Old Dogs

Susan Granger’s review of “Old Dogs” (Walt Disney)

 

    Like rancid leftovers, “Old Dogs” is a toxic turkey, a buddy/family film gone wrong.

    Womanizing Charlie (John Travolta) and twice-divorced Dan (Robin Williams) are best friends, working in the sports marketing business together for 30 years. On the eve of signing a huge contract with a Japanese firm, hapless Dan discovers that an impulsive, one-night fling in Miami with Vicki (Kelly Preston) produced now-seven year-old fraternal twins. As an ardent environmental activist, Vicky is facing jail time on a civil disobedience charge. So Zach (Conner Rayburn) and Emily (Ella Bleu Travolta) are temporarily dumped onto unsuspecting Dan’s doorstep.

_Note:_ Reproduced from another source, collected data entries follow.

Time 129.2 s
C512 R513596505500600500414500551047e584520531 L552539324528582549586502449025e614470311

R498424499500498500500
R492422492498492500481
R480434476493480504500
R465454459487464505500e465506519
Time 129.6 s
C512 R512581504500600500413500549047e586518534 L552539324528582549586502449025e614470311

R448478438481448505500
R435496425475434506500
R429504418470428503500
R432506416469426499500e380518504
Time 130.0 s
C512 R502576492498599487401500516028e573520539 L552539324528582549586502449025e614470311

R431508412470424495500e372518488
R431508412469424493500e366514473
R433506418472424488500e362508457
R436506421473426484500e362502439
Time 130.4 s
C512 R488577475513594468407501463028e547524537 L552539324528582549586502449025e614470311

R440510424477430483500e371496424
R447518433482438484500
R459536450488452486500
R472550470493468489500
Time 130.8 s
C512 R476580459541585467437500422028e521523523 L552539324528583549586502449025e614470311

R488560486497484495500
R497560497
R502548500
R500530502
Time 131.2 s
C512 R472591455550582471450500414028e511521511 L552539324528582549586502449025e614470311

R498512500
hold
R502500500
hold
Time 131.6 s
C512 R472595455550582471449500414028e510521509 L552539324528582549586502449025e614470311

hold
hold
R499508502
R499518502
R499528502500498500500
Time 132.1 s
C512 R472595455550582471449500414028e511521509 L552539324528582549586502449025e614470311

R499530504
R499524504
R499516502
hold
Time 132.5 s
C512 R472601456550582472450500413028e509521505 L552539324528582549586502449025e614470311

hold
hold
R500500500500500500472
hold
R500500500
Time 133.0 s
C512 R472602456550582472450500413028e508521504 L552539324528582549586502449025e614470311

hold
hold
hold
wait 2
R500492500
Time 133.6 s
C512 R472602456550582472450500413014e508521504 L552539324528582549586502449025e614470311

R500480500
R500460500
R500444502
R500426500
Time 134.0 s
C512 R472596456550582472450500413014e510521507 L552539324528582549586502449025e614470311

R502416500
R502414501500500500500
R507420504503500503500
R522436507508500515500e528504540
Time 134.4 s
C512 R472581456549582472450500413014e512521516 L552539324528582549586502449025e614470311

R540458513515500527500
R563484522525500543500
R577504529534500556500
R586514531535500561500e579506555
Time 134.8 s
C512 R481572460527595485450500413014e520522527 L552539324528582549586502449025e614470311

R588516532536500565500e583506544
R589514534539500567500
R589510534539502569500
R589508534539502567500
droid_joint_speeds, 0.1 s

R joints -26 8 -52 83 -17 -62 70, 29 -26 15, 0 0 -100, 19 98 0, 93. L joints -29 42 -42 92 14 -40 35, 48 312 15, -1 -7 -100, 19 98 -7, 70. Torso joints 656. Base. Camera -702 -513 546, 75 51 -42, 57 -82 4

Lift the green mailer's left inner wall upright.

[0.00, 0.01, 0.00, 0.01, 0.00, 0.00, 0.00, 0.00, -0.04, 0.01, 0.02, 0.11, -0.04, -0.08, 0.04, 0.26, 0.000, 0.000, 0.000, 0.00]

    Desperate Dan and cheerful Charlie must assume parental duties. Their inept coping skills supply the slapstick comedy, but the flimsy script by David Diamond and David Weissman is formulaic (including incontinence, feces and groin-injury bits), and frantic best describes the direction by Walt Becker (“Wild Hogs”)

    As Charlie and Dan’s ambitious assistant, Seth Green winds up in the arms of a gorilla during a break-in at the Burlington Zoo. Lori Laughlin plays a Japanese translator. Rita Wilson is Vicky’s best-friend. Matt Dillon is the dementedly over-zealous Pioneer troop leader with Justin Long as a psycho dad, plus there are cameos by Ann-Margret, Amy Sedaris, Dax Shepard and Luis Guzman. 

    It’s too bad that this bland, contrived comedy marks Bernie Mac’s final on-screen appearance; he died in August, 2008. And it’s the last film John Travolta made before the death of his 16 year-old son, Jett, earlier this year. Except for Jett, it’s a family affair, since Kelly Preston is John’s real-life wife and Ella Bleu is their real-life daughter. It’s the first time Preston and Travolta have acted together since they met 20 years ago on the set of “The Experts.”

    On the Granger Movie Gauge of 1 to 10, “Old Dogs” is an interminable, infantile 2. Disney marketers must have realized just how wretched it was, which is why they positioned it until after “A Christmas Carol” and before the wide release of “The Princess and the Frog.” After all, to quote one participant, “Scat happens.”